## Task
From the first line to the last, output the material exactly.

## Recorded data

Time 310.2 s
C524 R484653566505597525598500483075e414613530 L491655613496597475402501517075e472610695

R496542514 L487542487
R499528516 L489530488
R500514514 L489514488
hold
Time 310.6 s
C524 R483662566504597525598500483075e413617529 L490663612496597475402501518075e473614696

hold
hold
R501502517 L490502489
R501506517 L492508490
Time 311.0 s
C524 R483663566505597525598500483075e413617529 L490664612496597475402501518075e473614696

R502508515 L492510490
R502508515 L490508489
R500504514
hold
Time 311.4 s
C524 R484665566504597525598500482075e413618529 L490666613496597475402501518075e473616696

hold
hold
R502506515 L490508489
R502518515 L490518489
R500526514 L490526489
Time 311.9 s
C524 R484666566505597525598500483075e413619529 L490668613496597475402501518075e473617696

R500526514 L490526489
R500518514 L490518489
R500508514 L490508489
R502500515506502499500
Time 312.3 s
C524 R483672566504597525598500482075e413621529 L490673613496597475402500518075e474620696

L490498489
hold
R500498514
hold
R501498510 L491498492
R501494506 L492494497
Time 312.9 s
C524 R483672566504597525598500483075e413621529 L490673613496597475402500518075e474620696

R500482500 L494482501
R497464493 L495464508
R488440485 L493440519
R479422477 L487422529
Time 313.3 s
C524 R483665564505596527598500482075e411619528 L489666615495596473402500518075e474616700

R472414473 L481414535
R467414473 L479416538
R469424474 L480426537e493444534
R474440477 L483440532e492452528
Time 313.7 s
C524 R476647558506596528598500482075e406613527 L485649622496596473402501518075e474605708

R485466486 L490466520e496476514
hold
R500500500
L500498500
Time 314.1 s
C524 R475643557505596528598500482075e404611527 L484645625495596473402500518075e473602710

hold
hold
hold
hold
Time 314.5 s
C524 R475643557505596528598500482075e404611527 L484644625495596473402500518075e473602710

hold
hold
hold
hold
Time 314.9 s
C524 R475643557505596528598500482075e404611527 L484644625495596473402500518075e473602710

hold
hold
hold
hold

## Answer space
Time 310.2 s
C524 R484653566505597525598500483075e414613530 L491655613496597475402501517075e472610695

R496542514 L487542487
R499528516 L489530488
R500514514 L489514488
hold
Time 310.6 s
C524 R483662566504597525598500483075e413617529 L490663612496597475402501518075e473614696

hold
hold
R501502517 L490502489
R501506517 L492508490
Time 311.0 s
C524 R483663566505597525598500483075e413617529 L490664612496597475402501518075e473614696

R502508515 L492510490
R502508515 L490508489
R500504514
hold
Time 311.4 s
C524 R484665566504597525598500482075e413618529 L490666613496597475402501518075e473616696

hold
hold
R502506515 L490508489
R502518515 L490518489
R500526514 L490526489
Time 311.9 s
C524 R484666566505597525598500483075e413619529 L490668613496597475402501518075e473617696

R500526514 L490526489
R500518514 L490518489
R500508514 L490508489
R502500515506502499500
Time 312.3 s
C524 R483672566504597525598500482075e413621529 L490673613496597475402500518075e474620696

L490498489
hold
R500498514
hold
R501498510 L491498492
R501494506 L492494497
Time 312.9 s
C524 R483672566504597525598500483075e413621529 L490673613496597475402500518075e474620696

R500482500 L494482501
R497464493 L495464508
R488440485 L493440519
R479422477 L487422529
Time 313.3 s
C524 R483665564505596527598500482075e411619528 L489666615495596473402500518075e474616700

R472414473 L481414535
R467414473 L479416538
R469424474 L480426537e493444534
R474440477 L483440532e492452528
Time 313.7 s
C524 R476647558506596528598500482075e406613527 L485649622496596473402501518075e474605708

R485466486 L490466520e496476514
hold
R500500500
L500498500
Time 314.1 s
C524 R475643557505596528598500482075e404611527 L484645625495596473402500518075e473602710

hold
hold
hold
hold
Time 314.5 s
C524 R475643557505596528598500482075e404611527 L484644625495596473402500518075e473602710

hold
hold
hold
hold
Time 314.9 s
C524 R475643557505596528598500482075e404611527 L484644625495596473402500518075e473602710

hold
hold
hold
hold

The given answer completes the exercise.